When talking to customers, especially ones that are paying you a lot of money, the tendency is to get insecure. What do I mean about being insecure? I mean that whatever the customer asks for, we simply relay it to our vendor/technical team as a must-have. If your only role is to parrot exactly what the customer requested (which usually is a suggested solution), then you are redundant. If you are customer facing, your job is to listen to the customer, then find out what they are trying to solve. Your number one skill should be the brilliant open-ended question. Ask a question, shut up, listen. Ask another clarifying question, shut up, listen. Rinse and repeat.
The customer hardly ever tells you what problem they are trying to solve. The customer usually tells you about a solution based on their context (which is often very limited). If you don’t know what the problem is, how can you be sure this is the right solution? How qualified is the customer to design the solution in the first place? Do they know the software that well? Do they understand how their challenge might be solved in ten other ways that are more elegant? Find out the real challenge by asking questions. Then bring that well -defined challenge back to your team, the vendor, etc. and think of all the ways you might be able to solve it.
First and foremost, ask the most important question of all, is this feature a must-have? We tend to overprioritize everything into a must-have when it really isn’t that important to the overall business objective.
Stop buying software based on feature lists.
A feature list is a snapshot of a moving train. When you buy software you are buying a ticket on that train. Do you want to buy that ticket based on what the train looks like stopped at a station? OR do you want to buy your ticket based on where the train is going and how fast it is traveling? Sounds obvious when you think about it that way. You want to know destination and speed before you buy.
A software application has a development cadence. Some applications move very slowly (e.g. large complex, ERP solutions), other applications move very quickly (SaaS applications). Destination and speed are a lot more important than one snapshot in time. Is the software moving in the direction that will be in alignment with where your business is going? Does the vendor have resources behind the train to move at the pace of business?
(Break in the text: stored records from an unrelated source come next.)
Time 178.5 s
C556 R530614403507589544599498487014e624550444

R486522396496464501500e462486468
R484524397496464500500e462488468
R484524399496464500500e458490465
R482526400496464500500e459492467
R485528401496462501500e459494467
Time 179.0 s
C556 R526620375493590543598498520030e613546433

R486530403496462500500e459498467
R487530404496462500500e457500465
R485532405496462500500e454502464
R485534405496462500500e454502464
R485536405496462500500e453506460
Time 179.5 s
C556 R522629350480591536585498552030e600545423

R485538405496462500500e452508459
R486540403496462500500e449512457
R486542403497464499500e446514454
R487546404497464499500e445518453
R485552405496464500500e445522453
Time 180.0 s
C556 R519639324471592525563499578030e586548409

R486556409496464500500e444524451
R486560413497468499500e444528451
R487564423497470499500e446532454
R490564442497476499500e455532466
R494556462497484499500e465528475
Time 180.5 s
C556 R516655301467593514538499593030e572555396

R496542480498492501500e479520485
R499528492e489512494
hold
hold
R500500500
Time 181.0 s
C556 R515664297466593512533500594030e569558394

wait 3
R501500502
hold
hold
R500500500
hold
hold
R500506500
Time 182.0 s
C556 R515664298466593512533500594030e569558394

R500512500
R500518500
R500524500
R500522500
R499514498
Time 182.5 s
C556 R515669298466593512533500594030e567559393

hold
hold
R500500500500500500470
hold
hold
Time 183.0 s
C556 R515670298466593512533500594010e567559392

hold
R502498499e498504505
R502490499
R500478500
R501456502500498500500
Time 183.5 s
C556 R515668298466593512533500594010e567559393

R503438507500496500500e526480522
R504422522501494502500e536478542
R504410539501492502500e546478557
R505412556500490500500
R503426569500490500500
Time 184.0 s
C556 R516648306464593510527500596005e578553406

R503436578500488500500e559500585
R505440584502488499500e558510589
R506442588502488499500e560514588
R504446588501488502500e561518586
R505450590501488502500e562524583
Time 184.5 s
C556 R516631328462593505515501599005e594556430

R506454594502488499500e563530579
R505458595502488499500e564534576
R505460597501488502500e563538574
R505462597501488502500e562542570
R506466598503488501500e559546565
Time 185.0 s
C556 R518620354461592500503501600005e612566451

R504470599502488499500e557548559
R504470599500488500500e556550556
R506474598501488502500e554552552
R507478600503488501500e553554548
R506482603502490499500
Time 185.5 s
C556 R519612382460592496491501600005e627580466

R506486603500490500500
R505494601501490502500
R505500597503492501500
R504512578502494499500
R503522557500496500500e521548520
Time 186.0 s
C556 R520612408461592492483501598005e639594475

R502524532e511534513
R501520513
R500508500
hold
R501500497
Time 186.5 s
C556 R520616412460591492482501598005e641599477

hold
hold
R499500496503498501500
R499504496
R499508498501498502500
The big picture is tough for many people. They say the right words like strategy, big picture, overall vision but just wait a few minutes and they dive back down into the weeds. There is nothing wrong with this, some people are more comfortable there and every business needs them. Someone in your organization has to be tending the forest, the big picture, the strategy, the overall business objectives. When the forest view is neglected you can waste a lot of time and money without getting to a clear destination (walking around and around the trees).
Discussion
By David Hultin on Mar 10, 2017
Well-said, Jennifer! Your insights are always spot-on!
> A feature list is a snapshot of a moving train. When you buy software you are buying a ticket on that train. Do you want to buy that ticket based on what the train looks like stopped at a station? OR do you want to buy your ticket based on where the train is going and how fast it is traveling? Sounds obvious when you think about it that way. You want to know destination and speed before you buy.
I love that analogy! I'd even go one step further and say that the way software is built these days, the train can even change shape into something even more efficient while it's in motion on the way to the destination!